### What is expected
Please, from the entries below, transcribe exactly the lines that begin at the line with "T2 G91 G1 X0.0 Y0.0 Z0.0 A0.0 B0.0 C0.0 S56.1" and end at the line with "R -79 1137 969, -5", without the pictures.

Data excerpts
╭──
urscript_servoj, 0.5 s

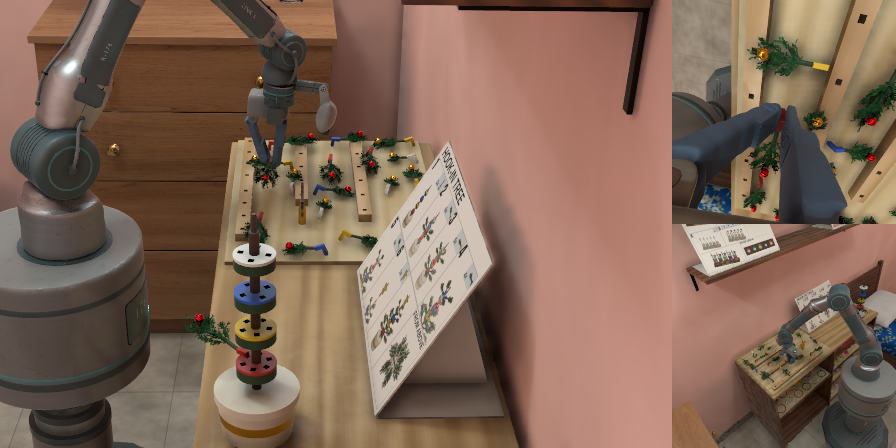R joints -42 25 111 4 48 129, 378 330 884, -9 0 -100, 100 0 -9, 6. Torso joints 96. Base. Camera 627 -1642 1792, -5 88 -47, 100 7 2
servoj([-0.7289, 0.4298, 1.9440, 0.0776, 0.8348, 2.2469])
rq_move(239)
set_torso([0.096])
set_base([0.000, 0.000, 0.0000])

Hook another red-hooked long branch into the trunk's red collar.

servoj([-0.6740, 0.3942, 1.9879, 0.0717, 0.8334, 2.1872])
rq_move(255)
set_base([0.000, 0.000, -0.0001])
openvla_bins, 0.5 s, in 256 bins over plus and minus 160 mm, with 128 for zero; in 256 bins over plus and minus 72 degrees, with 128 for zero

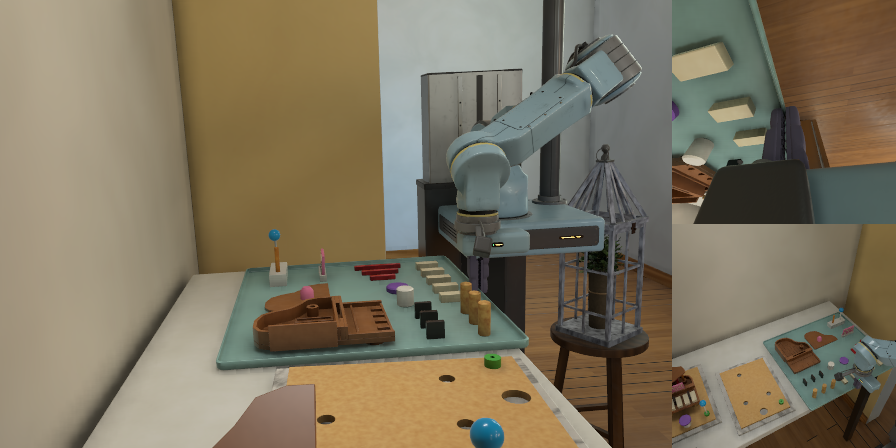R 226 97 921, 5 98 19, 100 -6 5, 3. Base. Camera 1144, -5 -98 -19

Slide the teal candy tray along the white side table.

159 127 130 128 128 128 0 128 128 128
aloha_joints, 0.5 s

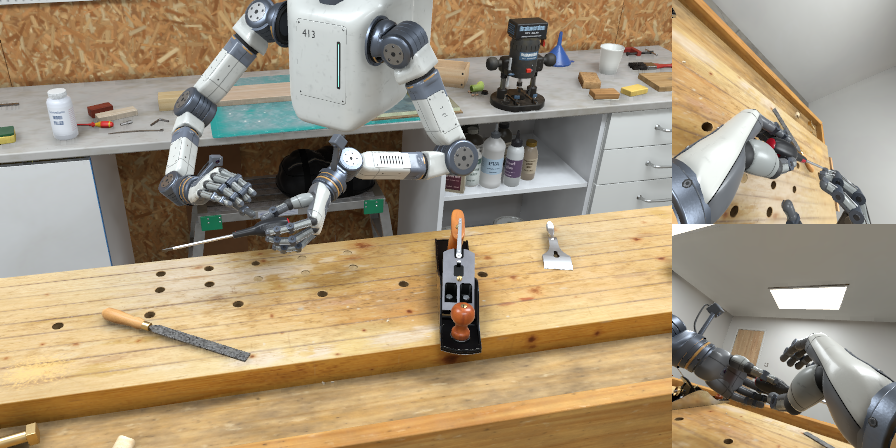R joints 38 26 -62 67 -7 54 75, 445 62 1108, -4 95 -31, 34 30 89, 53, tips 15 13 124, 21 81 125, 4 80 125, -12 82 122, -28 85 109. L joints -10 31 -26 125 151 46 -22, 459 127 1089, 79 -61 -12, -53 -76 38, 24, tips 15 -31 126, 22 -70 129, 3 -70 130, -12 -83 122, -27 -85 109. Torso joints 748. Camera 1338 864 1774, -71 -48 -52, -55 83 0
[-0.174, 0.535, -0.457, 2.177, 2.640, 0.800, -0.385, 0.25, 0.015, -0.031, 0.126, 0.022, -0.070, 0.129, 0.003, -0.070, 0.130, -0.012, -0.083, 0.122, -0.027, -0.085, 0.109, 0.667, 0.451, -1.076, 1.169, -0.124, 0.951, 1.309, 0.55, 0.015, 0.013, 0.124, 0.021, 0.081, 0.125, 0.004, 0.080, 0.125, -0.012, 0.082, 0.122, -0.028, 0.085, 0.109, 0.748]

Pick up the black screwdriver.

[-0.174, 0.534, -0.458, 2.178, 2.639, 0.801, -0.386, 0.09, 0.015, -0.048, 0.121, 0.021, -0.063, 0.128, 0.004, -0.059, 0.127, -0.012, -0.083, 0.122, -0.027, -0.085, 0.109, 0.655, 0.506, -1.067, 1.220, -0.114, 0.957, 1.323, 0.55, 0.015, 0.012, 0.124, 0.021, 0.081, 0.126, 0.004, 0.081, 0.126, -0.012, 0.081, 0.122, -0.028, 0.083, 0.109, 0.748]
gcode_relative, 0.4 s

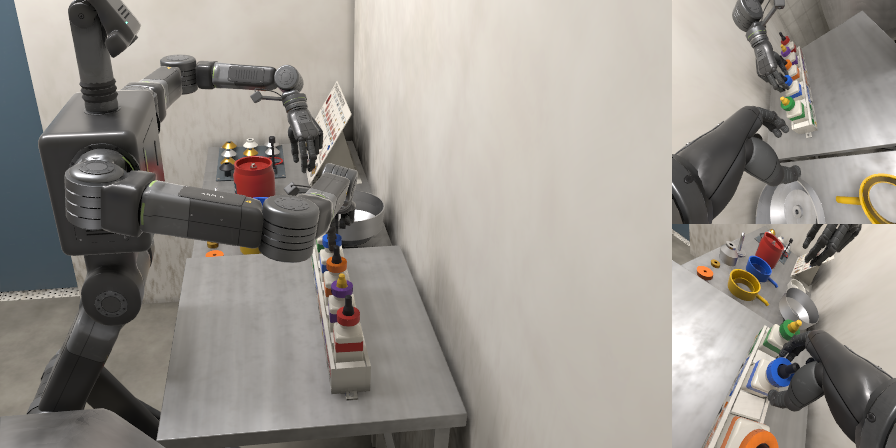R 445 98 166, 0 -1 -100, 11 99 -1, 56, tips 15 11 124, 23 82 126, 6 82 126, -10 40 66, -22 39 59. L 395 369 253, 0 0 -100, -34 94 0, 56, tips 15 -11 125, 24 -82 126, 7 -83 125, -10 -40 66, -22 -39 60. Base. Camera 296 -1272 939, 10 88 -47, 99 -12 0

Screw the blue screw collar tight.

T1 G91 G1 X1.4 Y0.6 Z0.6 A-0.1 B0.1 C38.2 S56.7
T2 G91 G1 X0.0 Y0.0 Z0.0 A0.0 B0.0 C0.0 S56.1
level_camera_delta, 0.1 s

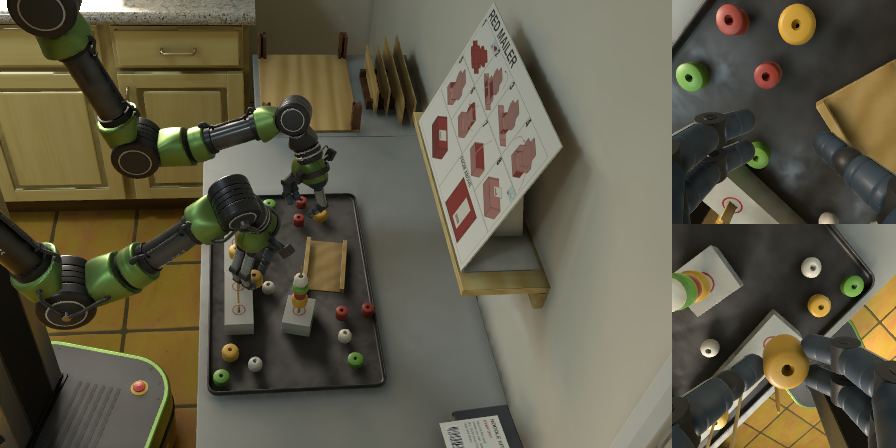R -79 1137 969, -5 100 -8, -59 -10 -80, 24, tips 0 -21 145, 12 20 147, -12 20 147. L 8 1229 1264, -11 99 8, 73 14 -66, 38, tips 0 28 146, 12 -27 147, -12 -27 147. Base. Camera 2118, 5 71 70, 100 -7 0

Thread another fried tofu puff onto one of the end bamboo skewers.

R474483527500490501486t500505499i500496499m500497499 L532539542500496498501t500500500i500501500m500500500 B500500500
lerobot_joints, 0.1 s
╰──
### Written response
T2 G91 G1 X0.0 Y0.0 Z0.0 A0.0 B0.0 C0.0 S56.1
level_camera_delta, 0.1 s

R -79 1137 969, -5 100 -8, -59 -10 -80, 24, tips 0 -21 145, 12 20 147, -12 20 147. L 8 1229 1264, -11 99 8, 73 14 -66, 38, tips 0 28 146, 12 -27 147, -12 -27 147. Base. Camera 2118, 5 71 70, 100 -7 0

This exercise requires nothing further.